Tessan shook his head in the negative. “The facility isn’t in Zeren-controlled space.”

“What?” Kalan asked. “That doesn’t make any sense.”

“It does if you think about it. If you were to just go looking for some covert Zeren facility, where would you look? You’d look inside Zeren territory. You might go looking in the hinterlands, obscure asteroid belts or moons, but you’d look inside their borders. So, they put those facilities outside their territory. They contract third parties to build the facilities using proxies. They set them up to look like corporate labs, or minor colonies, or anything except what they actually are, and nobody looks twice.”

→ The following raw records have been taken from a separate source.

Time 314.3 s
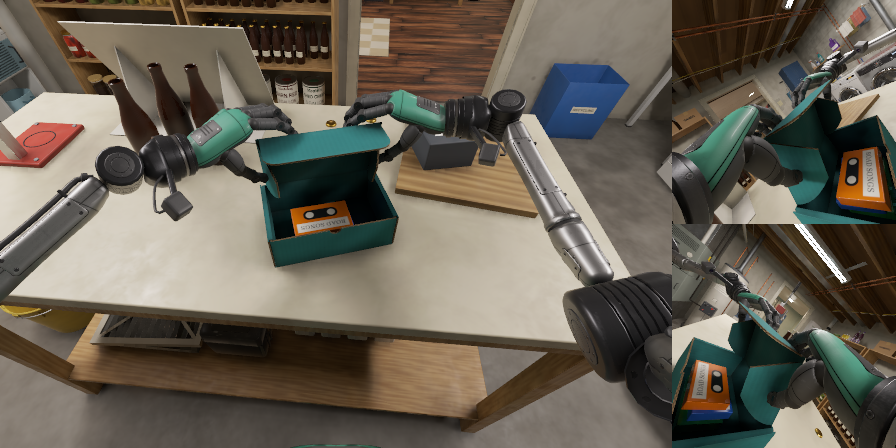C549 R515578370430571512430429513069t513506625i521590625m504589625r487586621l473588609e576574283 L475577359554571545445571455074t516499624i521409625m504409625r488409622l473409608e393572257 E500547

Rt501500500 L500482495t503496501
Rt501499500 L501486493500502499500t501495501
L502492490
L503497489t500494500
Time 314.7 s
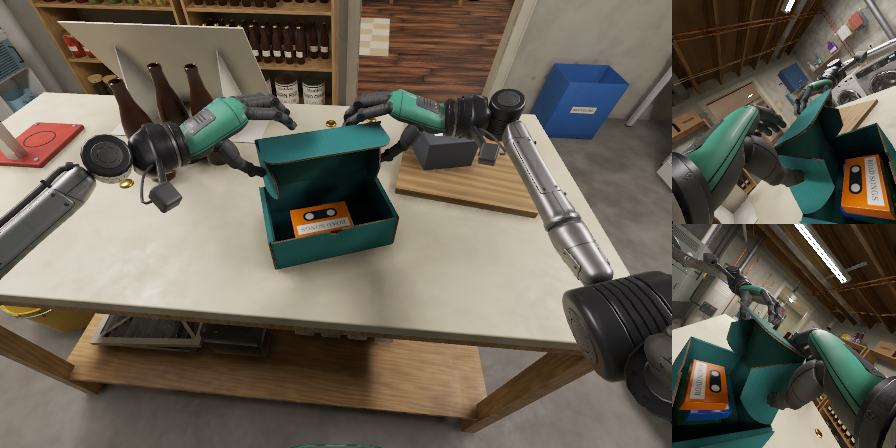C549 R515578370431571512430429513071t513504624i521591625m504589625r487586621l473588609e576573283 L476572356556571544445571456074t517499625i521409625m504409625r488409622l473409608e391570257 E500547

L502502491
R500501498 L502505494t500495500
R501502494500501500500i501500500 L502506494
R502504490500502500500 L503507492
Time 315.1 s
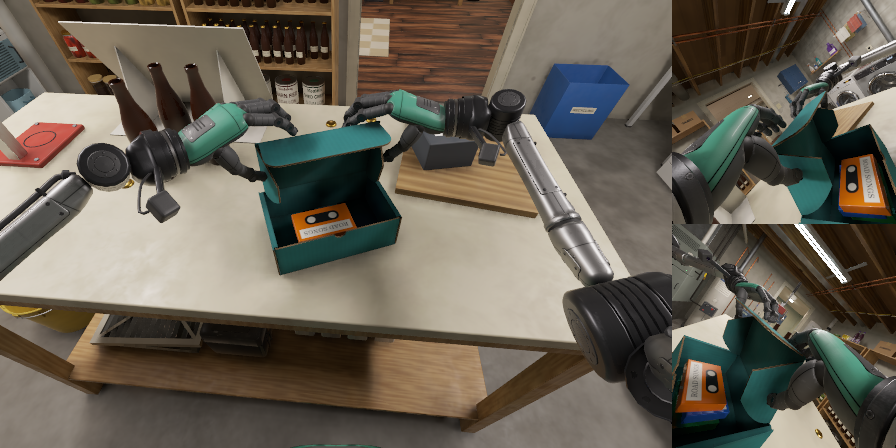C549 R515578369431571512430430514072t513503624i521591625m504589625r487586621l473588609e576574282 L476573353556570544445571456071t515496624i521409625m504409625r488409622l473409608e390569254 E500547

“Clever,” admitted Kalan. “How sure are you about the encryption key being there?”

“As sure as I can be. It’s the only place I can think of that you’d have even a decent chance of getting into without having half the Zeren Navy on your trail.”

“Fair enough. Pack a bag.”

Tessan finally met Kalan’s eyes. “What?”

“You didn’t really think I was just going to take your word for it, did you? We’ll go to this facility of yours, but you’re coming with me, Tessan. You can deal with the security on the computer systems. You can think of it as penance if you like. You can also think of it as me keeping you in easy reach, just in case this whole thing is just another lie you’re telling me.”

Tessan started to say something, belligerence writ large on his face, but Estra touched his arm. She shook her head at him, and the man deflated.

“I suppose I deserved that,” muttered Tessan.

“We’ll both go,” said Estra. “When do we leave?”

“Tomorrow. My crew has earned a few hours of peace before I spring this on them.”

With that, Kalan turned and strode toward the door. Estra called out after him.

“Kalan. We’re not your enemies.”

He glanced over his shoulder. “I guess we’ll find out.”